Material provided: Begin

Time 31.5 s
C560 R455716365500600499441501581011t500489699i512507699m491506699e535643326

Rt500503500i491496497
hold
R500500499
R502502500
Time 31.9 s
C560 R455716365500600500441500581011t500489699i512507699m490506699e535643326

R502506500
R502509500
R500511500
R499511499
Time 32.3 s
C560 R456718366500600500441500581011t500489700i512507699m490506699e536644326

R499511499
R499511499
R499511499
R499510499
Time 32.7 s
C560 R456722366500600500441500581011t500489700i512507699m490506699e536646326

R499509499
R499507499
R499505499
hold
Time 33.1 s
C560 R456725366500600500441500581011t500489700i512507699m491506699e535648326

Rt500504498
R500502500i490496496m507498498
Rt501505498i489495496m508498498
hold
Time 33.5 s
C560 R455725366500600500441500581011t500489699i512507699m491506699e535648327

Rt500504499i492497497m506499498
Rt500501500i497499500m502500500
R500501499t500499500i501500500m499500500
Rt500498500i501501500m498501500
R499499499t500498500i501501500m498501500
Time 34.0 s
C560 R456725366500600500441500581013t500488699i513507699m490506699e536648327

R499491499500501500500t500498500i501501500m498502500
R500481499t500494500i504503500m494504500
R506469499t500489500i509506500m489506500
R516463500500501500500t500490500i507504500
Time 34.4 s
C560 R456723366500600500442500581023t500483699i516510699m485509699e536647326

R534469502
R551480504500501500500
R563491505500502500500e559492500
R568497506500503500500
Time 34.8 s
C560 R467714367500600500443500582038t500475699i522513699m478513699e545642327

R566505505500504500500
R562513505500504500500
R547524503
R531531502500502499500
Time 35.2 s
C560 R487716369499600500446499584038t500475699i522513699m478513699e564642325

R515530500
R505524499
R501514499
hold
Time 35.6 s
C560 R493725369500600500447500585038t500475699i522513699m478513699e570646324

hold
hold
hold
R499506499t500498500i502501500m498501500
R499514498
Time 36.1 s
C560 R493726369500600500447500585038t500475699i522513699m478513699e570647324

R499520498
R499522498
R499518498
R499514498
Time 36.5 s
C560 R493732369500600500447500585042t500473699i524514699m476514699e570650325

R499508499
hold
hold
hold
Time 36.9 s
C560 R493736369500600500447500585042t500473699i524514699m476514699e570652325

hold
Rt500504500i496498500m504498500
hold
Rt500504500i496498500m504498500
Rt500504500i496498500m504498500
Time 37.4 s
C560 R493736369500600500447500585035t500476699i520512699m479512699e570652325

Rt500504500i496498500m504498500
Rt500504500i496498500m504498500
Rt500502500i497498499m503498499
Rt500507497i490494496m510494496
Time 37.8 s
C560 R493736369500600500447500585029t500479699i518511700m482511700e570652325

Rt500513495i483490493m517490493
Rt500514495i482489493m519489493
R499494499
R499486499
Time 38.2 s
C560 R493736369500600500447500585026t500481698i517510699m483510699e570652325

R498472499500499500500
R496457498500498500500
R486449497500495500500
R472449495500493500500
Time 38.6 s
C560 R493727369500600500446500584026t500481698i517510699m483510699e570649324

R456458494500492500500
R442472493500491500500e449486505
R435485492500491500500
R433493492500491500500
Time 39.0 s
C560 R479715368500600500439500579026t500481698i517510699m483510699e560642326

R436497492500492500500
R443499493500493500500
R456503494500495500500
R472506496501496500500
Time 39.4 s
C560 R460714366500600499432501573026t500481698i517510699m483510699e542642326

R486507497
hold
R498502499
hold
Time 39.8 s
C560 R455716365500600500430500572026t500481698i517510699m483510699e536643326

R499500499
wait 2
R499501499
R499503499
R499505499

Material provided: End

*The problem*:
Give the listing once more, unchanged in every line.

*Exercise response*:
Time 31.5 s
C560 R455716365500600499441501581011t500489699i512507699m491506699e535643326

Rt500503500i491496497
hold
R500500499
R502502500
Time 31.9 s
C560 R455716365500600500441500581011t500489699i512507699m490506699e535643326

R502506500
R502509500
R500511500
R499511499
Time 32.3 s
C560 R456718366500600500441500581011t500489700i512507699m490506699e536644326

R499511499
R499511499
R499511499
R499510499
Time 32.7 s
C560 R456722366500600500441500581011t500489700i512507699m490506699e536646326

R499509499
R499507499
R499505499
hold
Time 33.1 s
C560 R456725366500600500441500581011t500489700i512507699m491506699e535648326

Rt500504498
R500502500i490496496m507498498
Rt501505498i489495496m508498498
hold
Time 33.5 s
C560 R455725366500600500441500581011t500489699i512507699m491506699e535648327

Rt500504499i492497497m506499498
Rt500501500i497499500m502500500
R500501499t500499500i501500500m499500500
Rt500498500i501501500m498501500
R499499499t500498500i501501500m498501500
Time 34.0 s
C560 R456725366500600500441500581013t500488699i513507699m490506699e536648327

R499491499500501500500t500498500i501501500m498502500
R500481499t500494500i504503500m494504500
R506469499t500489500i509506500m489506500
R516463500500501500500t500490500i507504500
Time 34.4 s
C560 R456723366500600500442500581023t500483699i516510699m485509699e536647326

R534469502
R551480504500501500500
R563491505500502500500e559492500
R568497506500503500500
Time 34.8 s
C560 R467714367500600500443500582038t500475699i522513699m478513699e545642327

R566505505500504500500
R562513505500504500500
R547524503
R531531502500502499500
Time 35.2 s
C560 R487716369499600500446499584038t500475699i522513699m478513699e564642325

R515530500
R505524499
R501514499
hold
Time 35.6 s
C560 R493725369500600500447500585038t500475699i522513699m478513699e570646324

hold
hold
hold
R499506499t500498500i502501500m498501500
R499514498
Time 36.1 s
C560 R493726369500600500447500585038t500475699i522513699m478513699e570647324

R499520498
R499522498
R499518498
R499514498
Time 36.5 s
C560 R493732369500600500447500585042t500473699i524514699m476514699e570650325

R499508499
hold
hold
hold
Time 36.9 s
C560 R493736369500600500447500585042t500473699i524514699m476514699e570652325

hold
Rt500504500i496498500m504498500
hold
Rt500504500i496498500m504498500
Rt500504500i496498500m504498500
Time 37.4 s
C560 R493736369500600500447500585035t500476699i520512699m479512699e570652325

Rt500504500i496498500m504498500
Rt500504500i496498500m504498500
Rt500502500i497498499m503498499
Rt500507497i490494496m510494496
Time 37.8 s
C560 R493736369500600500447500585029t500479699i518511700m482511700e570652325

Rt500513495i483490493m517490493
Rt500514495i482489493m519489493
R499494499
R499486499
Time 38.2 s
C560 R493736369500600500447500585026t500481698i517510699m483510699e570652325

R498472499500499500500
R496457498500498500500
R486449497500495500500
R472449495500493500500
Time 38.6 s
C560 R493727369500600500446500584026t500481698i517510699m483510699e570649324

R456458494500492500500
R442472493500491500500e449486505
R435485492500491500500
R433493492500491500500
Time 39.0 s
C560 R479715368500600500439500579026t500481698i517510699m483510699e560642326

R436497492500492500500
R443499493500493500500
R456503494500495500500
R472506496501496500500
Time 39.4 s
C560 R460714366500600499432501573026t500481698i517510699m483510699e542642326

R486507497
hold
R498502499
hold
Time 39.8 s
C560 R455716365500600500430500572026t500481698i517510699m483510699e536643326

R499500499
wait 2
R499501499
R499503499
R499505499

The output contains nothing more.